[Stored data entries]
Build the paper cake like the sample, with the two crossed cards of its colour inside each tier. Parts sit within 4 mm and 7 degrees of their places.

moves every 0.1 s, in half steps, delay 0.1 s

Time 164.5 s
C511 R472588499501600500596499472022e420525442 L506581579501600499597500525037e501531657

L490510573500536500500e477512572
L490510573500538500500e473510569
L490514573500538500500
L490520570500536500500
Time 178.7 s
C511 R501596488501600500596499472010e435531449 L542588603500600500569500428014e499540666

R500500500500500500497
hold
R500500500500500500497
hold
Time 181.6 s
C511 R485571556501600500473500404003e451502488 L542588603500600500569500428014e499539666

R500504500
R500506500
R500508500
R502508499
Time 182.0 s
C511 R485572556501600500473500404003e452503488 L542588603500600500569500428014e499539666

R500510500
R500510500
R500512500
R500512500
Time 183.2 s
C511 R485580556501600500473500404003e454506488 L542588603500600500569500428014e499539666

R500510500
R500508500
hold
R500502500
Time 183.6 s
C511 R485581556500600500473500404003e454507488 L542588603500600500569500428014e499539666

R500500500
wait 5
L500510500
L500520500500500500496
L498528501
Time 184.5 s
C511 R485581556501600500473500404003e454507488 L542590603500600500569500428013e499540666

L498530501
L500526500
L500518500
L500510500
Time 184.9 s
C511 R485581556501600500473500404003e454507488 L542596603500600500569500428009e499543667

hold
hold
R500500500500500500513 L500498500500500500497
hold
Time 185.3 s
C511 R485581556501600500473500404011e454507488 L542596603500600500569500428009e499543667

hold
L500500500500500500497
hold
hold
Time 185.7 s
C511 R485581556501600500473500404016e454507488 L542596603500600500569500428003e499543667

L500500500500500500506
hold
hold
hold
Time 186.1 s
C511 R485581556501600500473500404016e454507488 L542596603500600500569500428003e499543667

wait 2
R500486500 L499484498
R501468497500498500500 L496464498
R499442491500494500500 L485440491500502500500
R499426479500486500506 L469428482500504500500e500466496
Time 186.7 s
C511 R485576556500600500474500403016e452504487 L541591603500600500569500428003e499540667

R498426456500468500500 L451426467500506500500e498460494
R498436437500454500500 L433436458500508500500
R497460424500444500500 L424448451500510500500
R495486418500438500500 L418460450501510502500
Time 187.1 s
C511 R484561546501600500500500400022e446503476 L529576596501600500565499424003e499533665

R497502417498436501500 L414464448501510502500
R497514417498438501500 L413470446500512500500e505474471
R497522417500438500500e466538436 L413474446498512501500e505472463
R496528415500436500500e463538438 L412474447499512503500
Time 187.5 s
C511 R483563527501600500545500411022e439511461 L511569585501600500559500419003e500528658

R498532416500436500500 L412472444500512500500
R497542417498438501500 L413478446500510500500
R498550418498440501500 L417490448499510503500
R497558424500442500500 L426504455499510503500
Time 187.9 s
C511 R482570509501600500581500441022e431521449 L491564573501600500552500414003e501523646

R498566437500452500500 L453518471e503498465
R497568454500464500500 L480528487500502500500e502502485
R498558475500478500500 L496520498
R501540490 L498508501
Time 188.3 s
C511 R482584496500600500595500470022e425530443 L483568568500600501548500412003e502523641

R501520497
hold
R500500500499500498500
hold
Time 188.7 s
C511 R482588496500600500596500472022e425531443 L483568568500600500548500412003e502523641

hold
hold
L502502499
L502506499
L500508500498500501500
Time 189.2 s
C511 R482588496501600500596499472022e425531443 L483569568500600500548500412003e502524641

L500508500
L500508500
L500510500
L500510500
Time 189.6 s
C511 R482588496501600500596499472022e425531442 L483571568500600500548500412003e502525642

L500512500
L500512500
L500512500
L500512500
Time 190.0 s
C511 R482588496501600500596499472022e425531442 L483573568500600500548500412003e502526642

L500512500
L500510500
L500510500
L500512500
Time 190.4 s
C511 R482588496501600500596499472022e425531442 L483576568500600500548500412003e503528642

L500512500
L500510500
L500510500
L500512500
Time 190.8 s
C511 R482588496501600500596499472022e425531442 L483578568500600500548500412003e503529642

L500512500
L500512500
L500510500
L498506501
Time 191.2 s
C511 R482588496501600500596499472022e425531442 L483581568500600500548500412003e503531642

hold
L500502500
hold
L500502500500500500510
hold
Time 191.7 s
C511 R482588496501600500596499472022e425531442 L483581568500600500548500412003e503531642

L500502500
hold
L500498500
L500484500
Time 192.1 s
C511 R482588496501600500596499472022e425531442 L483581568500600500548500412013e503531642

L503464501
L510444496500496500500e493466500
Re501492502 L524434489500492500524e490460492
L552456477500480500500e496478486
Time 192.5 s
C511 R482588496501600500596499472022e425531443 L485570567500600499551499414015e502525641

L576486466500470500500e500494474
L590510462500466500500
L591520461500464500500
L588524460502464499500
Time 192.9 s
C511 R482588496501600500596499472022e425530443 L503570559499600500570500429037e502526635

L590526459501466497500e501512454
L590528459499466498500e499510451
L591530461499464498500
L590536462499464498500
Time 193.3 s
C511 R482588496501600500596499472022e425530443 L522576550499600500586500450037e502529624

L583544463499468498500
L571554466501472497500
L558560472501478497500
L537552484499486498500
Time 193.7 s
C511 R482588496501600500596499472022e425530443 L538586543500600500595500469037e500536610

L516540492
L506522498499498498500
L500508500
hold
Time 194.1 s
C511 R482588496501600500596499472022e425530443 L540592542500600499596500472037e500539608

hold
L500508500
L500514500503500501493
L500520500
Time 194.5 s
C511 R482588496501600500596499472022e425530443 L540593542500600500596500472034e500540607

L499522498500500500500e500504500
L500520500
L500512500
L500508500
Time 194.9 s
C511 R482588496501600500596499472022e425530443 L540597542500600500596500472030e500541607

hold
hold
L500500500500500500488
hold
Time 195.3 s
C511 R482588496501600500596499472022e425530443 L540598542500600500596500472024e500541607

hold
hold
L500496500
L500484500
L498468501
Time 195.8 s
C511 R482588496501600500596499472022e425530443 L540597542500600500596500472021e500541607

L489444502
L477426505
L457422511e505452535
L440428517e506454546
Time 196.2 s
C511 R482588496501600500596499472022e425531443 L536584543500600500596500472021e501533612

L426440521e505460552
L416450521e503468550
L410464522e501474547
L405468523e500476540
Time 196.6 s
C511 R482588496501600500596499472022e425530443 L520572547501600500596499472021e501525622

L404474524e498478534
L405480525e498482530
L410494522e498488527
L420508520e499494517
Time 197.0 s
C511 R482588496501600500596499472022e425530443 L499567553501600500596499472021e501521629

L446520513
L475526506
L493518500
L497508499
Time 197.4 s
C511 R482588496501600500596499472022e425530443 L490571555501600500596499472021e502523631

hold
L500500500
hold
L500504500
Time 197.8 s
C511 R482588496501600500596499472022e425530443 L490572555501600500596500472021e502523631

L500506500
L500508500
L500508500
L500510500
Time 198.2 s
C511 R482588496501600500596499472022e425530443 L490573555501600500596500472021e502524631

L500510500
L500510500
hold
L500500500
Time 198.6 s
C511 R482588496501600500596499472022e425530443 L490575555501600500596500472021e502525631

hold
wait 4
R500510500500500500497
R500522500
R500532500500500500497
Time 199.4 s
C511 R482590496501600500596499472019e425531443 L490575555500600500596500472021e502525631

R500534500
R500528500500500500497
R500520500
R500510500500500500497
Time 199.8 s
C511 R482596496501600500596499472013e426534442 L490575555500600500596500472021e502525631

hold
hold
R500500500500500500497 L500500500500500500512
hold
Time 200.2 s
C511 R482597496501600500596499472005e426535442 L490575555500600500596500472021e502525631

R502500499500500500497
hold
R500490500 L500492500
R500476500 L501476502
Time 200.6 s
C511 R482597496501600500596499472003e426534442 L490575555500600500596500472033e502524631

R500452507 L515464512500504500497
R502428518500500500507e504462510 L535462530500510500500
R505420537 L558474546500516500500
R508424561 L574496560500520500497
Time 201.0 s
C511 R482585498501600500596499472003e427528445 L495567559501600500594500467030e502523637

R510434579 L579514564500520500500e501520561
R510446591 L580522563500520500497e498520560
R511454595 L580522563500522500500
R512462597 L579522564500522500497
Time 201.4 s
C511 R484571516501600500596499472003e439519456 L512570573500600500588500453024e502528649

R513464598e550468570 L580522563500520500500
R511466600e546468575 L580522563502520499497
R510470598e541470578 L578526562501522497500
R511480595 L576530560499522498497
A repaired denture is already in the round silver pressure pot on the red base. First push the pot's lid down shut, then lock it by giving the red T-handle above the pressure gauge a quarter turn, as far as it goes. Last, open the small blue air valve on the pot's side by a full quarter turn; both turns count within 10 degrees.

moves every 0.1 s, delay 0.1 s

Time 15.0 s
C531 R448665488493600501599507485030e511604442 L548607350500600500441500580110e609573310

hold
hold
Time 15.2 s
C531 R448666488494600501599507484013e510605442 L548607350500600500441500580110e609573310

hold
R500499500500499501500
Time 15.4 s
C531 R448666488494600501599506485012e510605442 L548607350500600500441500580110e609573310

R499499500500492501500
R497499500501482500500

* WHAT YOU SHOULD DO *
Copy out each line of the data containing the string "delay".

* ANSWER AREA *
moves every 0.1 s, in half steps, delay 0.1 s
moves every 0.1 s, delay 0.1 s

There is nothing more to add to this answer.